Страх, между тем, – страху рознь.
Расписавшись в конце своих дней в полном неведении мира, Сократ признался в метафизическом, экзистенциальном, крайнем отчаянии, которое овладевает душой, теснимой со всех сторон этим самым безграничным и безгранично устрашающим миром. Устрашающим как равнодушием своим, так и неотступностью проклятых вопросов, которые он порождает.
Платон, однако, благоговейно слушавший Сократа, пришёл к заключению, что философски (т.е. нравственно и эстетически) верная реакция на вынесенный учителем вердикт не может ограничиваться лишь его повторением. Этот вердикт следует также… пережить. А значит, – переосмыслить. Те же вопросы, которые мучили Сократа, были поставлены учеником… ещё раз. Заново. Пусть Сократ и осмысливал их так, как умел "аж сам" Сократ, мыслитель, ведавший о жизни больше других и судивший о ней глубже и шире, – Платон не отчаялся в мире. А если и отчаялся, то не потому, что отчаялся и Сократ, а потому, что, как и Сократ, он этот мир "пережил".
Платон не стал и убегать в себя. Не стал отметать всего, что есть не он сам, – не отвернулся от того же мира. Вместо этого и всего неназванного он избрал сопротивление. Спор. Ради чего и назвал в качестве своих воображаемых собеседников подлинных гигантов от рассудка: Парменида и Гераклита. Диалоги с ними он завершал… – да, всё теми же словами Сократа, но мы, читатели, доверяем неизменно современной поэтике Платона именно и только потому, что он повторил духовный путь наставника: хождение по мукам размышлений над вечными вопросами. В любом ином случае знание вечных истин или хотя бы вечных вопросов – это знание не их самих, истин и вопросов, а о них. Знание касательно этих истин и вопросов. Информация о них.
История поэзии, как и история человека, – это история Сизифова труда. Но, по аксиоматической формуле Камю, пусть мы и сознаём, что наши муки, увы, тщетны, наша же нравственность не должна позволять нам ничего иного кроме… воспроизведения Сизифова подвига: толкания каменной глыбы в гору. Все истинные художники обречены как раз на тщетный подвиг – и все в этой мере беспомощны. Истинных поэтов роднит чувство экзистенциального отчаяния. Просто знать о существовании этого чувства, наслышаться о нём – этого мало. Его надо пережить. Поэтому и сочинения "метафизических" поэтов, пусть и "бесполезные", есть не что иное, как такое немыслимое в природе молчание, которое преодолевает себя посредством слов. Истинное, как и истинно историческое, т.е. современное, – метафизично.

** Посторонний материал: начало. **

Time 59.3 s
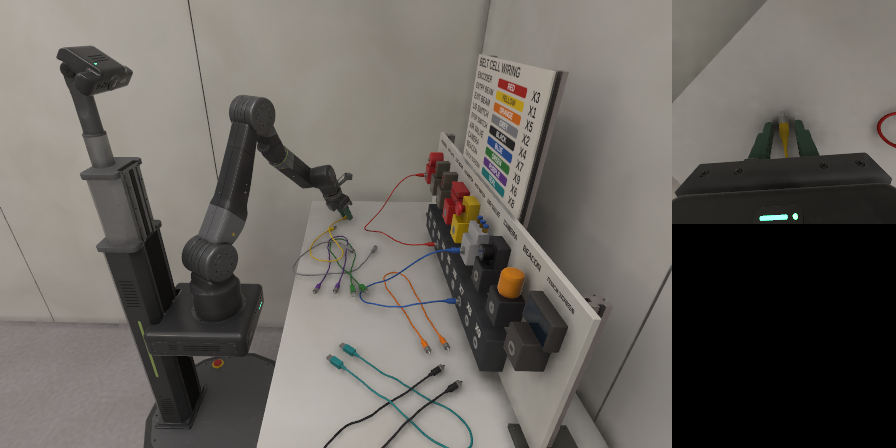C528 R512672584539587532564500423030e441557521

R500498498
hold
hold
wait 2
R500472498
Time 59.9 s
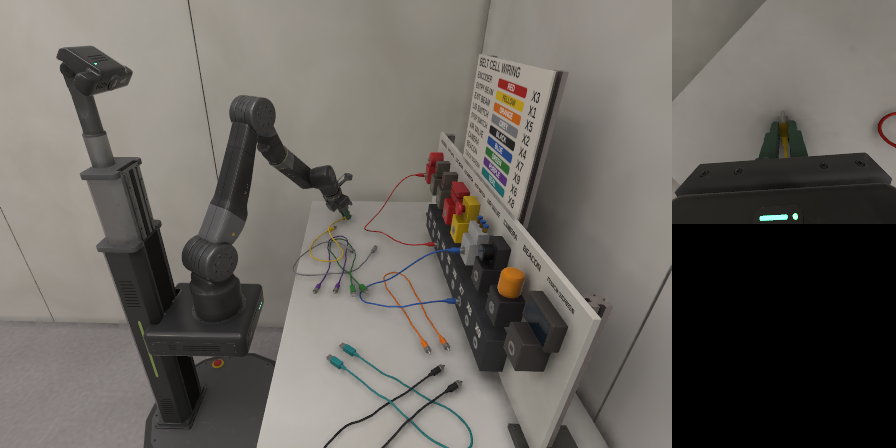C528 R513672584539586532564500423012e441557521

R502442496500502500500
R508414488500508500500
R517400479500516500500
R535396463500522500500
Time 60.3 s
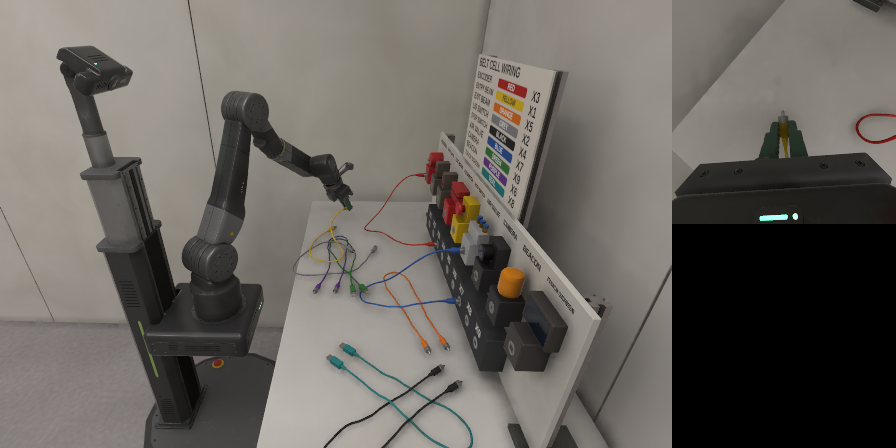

Подобно прочим формам художественного труда, поэзия есть попытка "осовременить" метафизическое. Расшифровать сущее и представить его в том или ином порядке. Предложить альтернативу. Именно это и превращает творчество в бунт, смысл которого – не в попытке "петь по-свойски" и поражать угодливой новизной "утонченный" слух десятка угодливых слушателей, а в сотрясении самих основ равнодушно молчащего мира. К этому и сводится единственно приемлемая революция, ибо она, как в том сновидении Ивана Карамазова, не требует жизни взамен за справедливость и красоту. Если она и ждёт жертвы, – то лишь отказа от мелочности и эгоизма.
Поэзия – это цивилизованный рывок к несбыточной гармонии, но её благородство заключается в бунтарской, разрушительной природе самого рывка. Который только и способен оградить нас от разрушений извне. Поэзия – наш воображаемый отпор сплющивающему нас давлению со стороны реальности. И силу для такого отпора мы способны обретать как раз в результате сквозного, беспощадного и крайне болетворного – "хирургического" – анализа реальности. Только в этом случае наше противодействие реальности, наше поэтическое "действо" действененно, и только в этом случае оно приметно.